Restrictions will remain in effect until fire and forest officials determine that conditions have changed sufficiently to reduce the risk of human-caused wildfire.

The City of Cottonwood’s restrictions include prohibition of fireworks. Cottonwood has a zero-tolerance policy toward the use of illegal fireworks.

Also for Cottonwood, no residential burn permits will be issued. There is no smoking outside of vehicles, outside of residential yards, or outside of designated smoking areas.

Cooking, warming, or camp fires are still allowed at single and multi-family residential properties and city parks, where approved, but must be attended at all times.

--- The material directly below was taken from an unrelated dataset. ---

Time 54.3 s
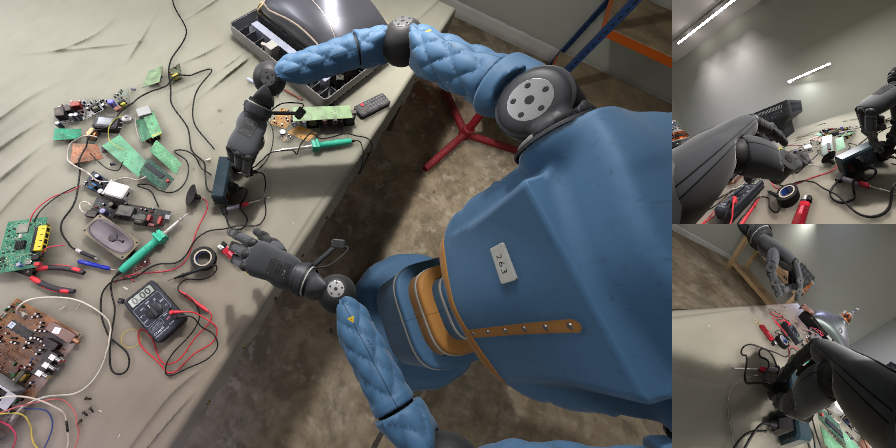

As the fire danger continues to increase, Stage II restrictions might also be put into effect as the summer months arrive. In Cottonwood, that would mean no burn permits would be issued — residential or commercial — and welding, cutting and grinding are prohibited.

Call Cottonwood Fire Marshal Rick Contreras or Fire Chief Ron Sauntman at 928-634-2741 with any questions.

According to the National Centers for Environmental Information, Arizona, New Mexico, Nevada, and Utah had their driest March-April period in 126 years. A map of the southwest shows a dark red danger area over all of Arizona and New Mexico for May and June.

The National Interagency Fire Center released a summary that encourages Arizonans to hold out for monsoon season, which didn’t bring much rain to the state in 2020.

“The Southwest is forecast to have above-normal significant fire potential through June, before the monsoon arrives,” the agency said in a report.

“Snowpack is also well below average across the southwest, Utah, California, and portions of Nevada and Colorado, with large expanses of severe to exceptional drought across these areas.”